Saturday, March 26, 2005

Due Process Reviewed ??


Due Process Reviewed ??



Re-pub of a message posted by me at Yahoo Message Board about 18:21 03-28-05
Terri Schiavo's construed choice to avert an artificial extension of her life denies her the living option of a change of mind - she cannot revoke her construed 'living will'.
Further - the providing of water and nutriment may or may not have been an artificial prolongation in her contemplation depending on the interpretation of that term.
Florida's Supreme Court in limiting Gov Bush's intervention by special state law - stayed that state law which did not explicitly (adequately) dictate a procedure for the executive in these cases .. so the traditional choice of the judicial power [for resolution] remained paramount.
In exercising that power and sustaining the lower state court's decision -Florida's Supreme Court, and the US Federal courts .. sustain the right to die as a medical privacy right - even when construed by a detached judicially appointed guardian from the evidence of the terminal patient's living wishes as a replacement for a physically prepared 'living will'.
Hence - Terri Schiavo, can be said to have chosen an end even where her life is not vegetative - so long as her guardian can speak for her. Florida's statute broadly applies medical evidence to 'brain death'; however she would have to have capacity to revoke her guardian's decision. Proof of a changed mental condition might forestall her choice's effectuation.
Revocation of a terminal death choice is a right denied Terri Schiavo in exercising her medical privacy.
Florida does not permit a 'right to suicide' because the life in living is valuable to more than the suicidist.
However - a dispute by next of kin does not stay a life termination by a terminal patient's 'next friend' guardian or surrogate.
A better solution, where she prepared no 'living will' in advance would have been to default in favor of continuing her life to a more natural death.

Friday, March 25, 2005

Florida Statute - Living Will & Terminal Medical Illness Provisions



Link from State Code of Florida above provides sections of law pertinent to living wills and surrogates or proxy in criticical medical decisions of incompetent or mentally disabled persons. (Click the colored title above or use this link -as in other posts below: http://www.leg.state.fl.us/statutes/index.cfm?App_mode=Display_Statute&URL=Ch0765/ch0765.htm

In Terri Schiavo's case (my fact knowledge incomplete) either the husband was surrogate or was intially chosen as 'next of kin' to make the decision; the patient was possibly transferred to a hospice which wouldor could carry out the intentions to end 'life prolinging' - an option permitted under law (ie if a religious or other hospital's procedure would not permit the extinction of life prolonging'.
The law also provides for a guardianship by the courts to make a decision as to a proxy for the decision.


More on Schiavo


More on Schiavo Matter



Links below address the Schiavo case further for the layman ... they highlight 'Living Will' & "HealthCare' Proxy forms .... and the text excerpt outlnes the Florida 'reverse-default' - if you have no living will - then without more the State of Florida, in American majority exception - may choose at medical advice to initiate one for you and to act as or to select your health care proxy.

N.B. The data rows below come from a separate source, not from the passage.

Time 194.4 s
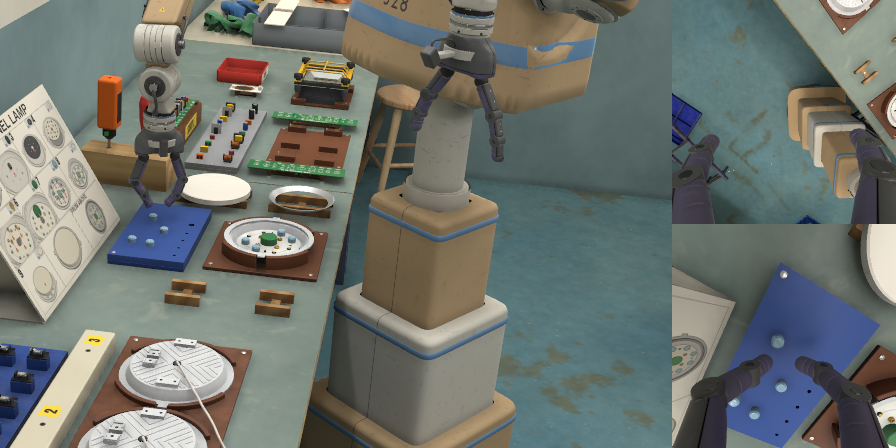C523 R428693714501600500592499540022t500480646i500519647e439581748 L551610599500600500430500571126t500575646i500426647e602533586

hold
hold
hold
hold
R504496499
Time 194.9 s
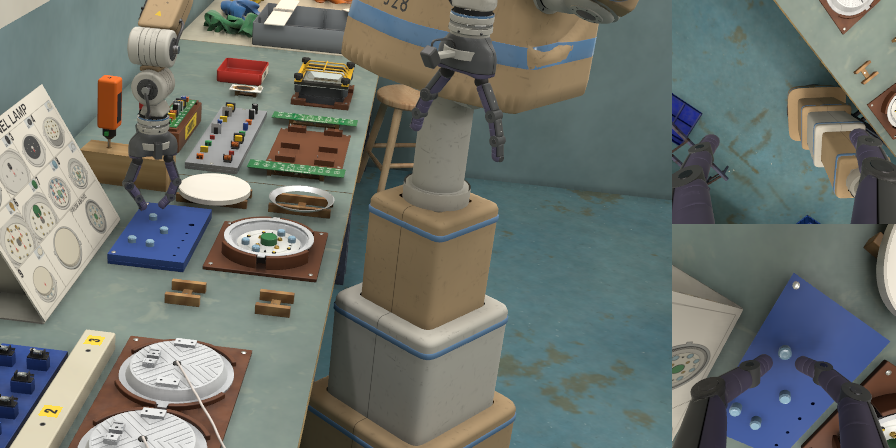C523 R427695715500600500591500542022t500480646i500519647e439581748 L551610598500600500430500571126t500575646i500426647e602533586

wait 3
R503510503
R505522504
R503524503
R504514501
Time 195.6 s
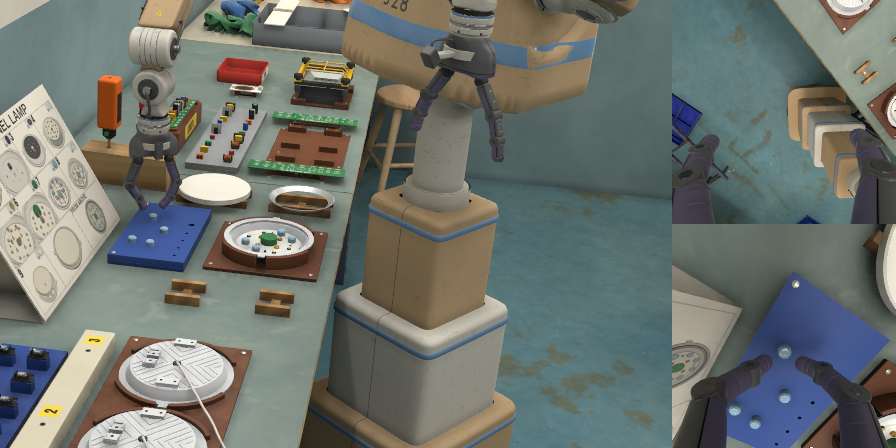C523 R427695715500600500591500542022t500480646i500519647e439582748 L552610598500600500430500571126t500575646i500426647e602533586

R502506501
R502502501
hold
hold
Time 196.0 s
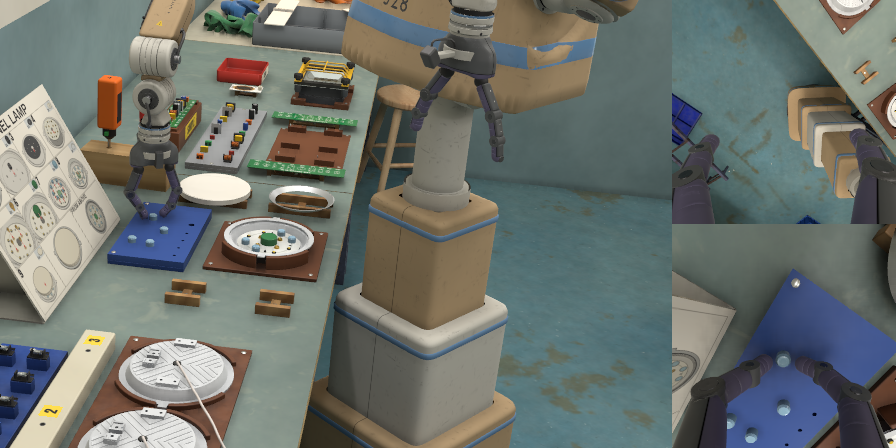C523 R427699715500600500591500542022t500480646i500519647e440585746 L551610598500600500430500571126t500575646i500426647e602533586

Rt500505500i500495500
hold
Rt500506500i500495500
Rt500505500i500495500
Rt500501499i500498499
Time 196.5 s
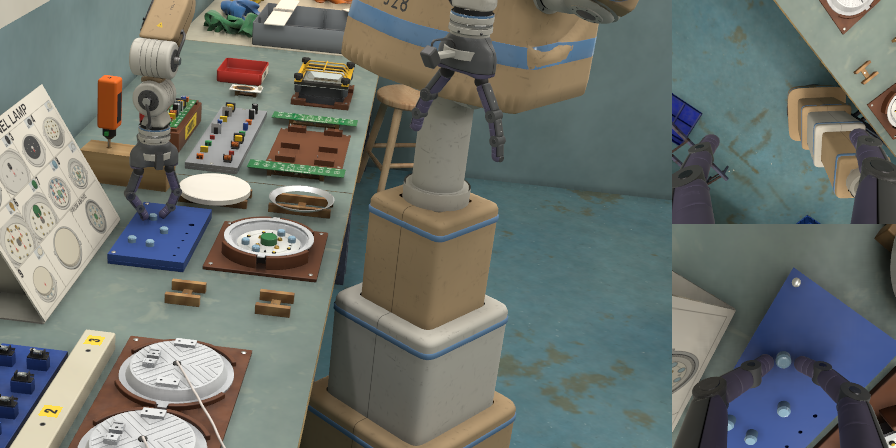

In better form - absent a 'living will' or health decision proxy for your disablement situation -the effect should be a decision by you for your life's continued maintenance -rather than the Florida law's default to an optional state death decision.

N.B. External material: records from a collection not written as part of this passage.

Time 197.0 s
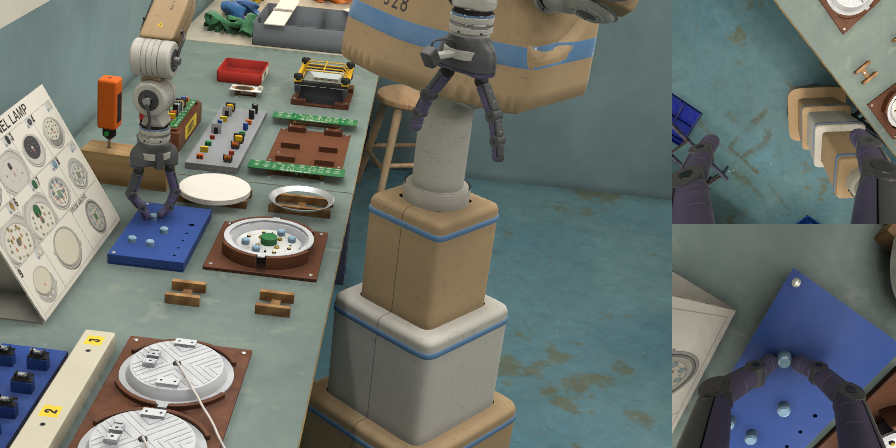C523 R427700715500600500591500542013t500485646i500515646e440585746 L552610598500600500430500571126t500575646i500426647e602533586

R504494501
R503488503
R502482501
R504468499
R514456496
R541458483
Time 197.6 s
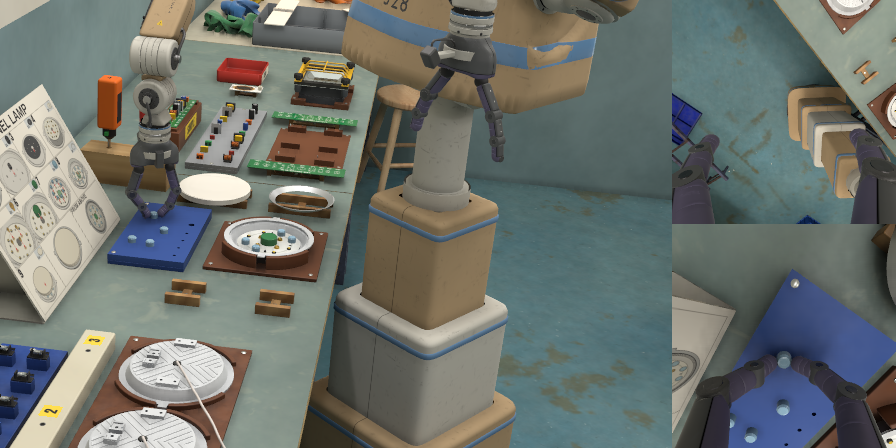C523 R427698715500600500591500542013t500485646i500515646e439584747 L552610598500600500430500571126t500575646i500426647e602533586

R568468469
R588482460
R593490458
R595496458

Yes in Florida it is a state option to shorten your disabled terminal life ... however, in most states - the decision BY YOU to shorten your terminal life MUST BE IN WRITING (or communication of record) & WITNESSED - and done by you.

http://www.legacywriter.com/hcdrequirements.html

http://www.ctelderlaw.org/LivingWills/LivingWillQ&A.htm

http://www.willtrust.com/book/livingwill.htm

[excerpt from article on Florida statute from link above

The Florida statute create an exception for persons in a persistent vegetative state, who have no advance directive and no family or friends available or willing to serve as a proxy to make health care decisions. This statute states that in such an event, life prolonging procedures may be withheld or withdrawn by a judicially appointed guardian with authority to consent to medical treatment who is representing the best interest of the patient. The guardian and the patient's attending physician must first consult with the medical ethics committee of the facility where the patient is located. A conclusion must then be reached that the patient's condition is permanent and there is no reasonable medical probability for recovery.
It must also be confirmed that the withholding or withdrawing of life prolonging procedures is in the best interest of the patient. If there is no medical ethics committee at the facility, the facility must have an arrangement with the medical ethics committee of another facility or with a community based ethics committee approved by the Florida Bio ethics Network.
... [end excerpt]


Determination of Death - Current Recommended Law


Determination of Death at Law



Current determination of death as recommended by a unifrom act .. is at this link or click above. From the Uniform Law Center ... with American Medical Association approval - it defines brain death as complete cessation from functioning -of the entire brain.
It was drafted as a model law for uniform state adoption in 1980.

Its application to the Schiavo case, by reasoning in Florida, is unknown.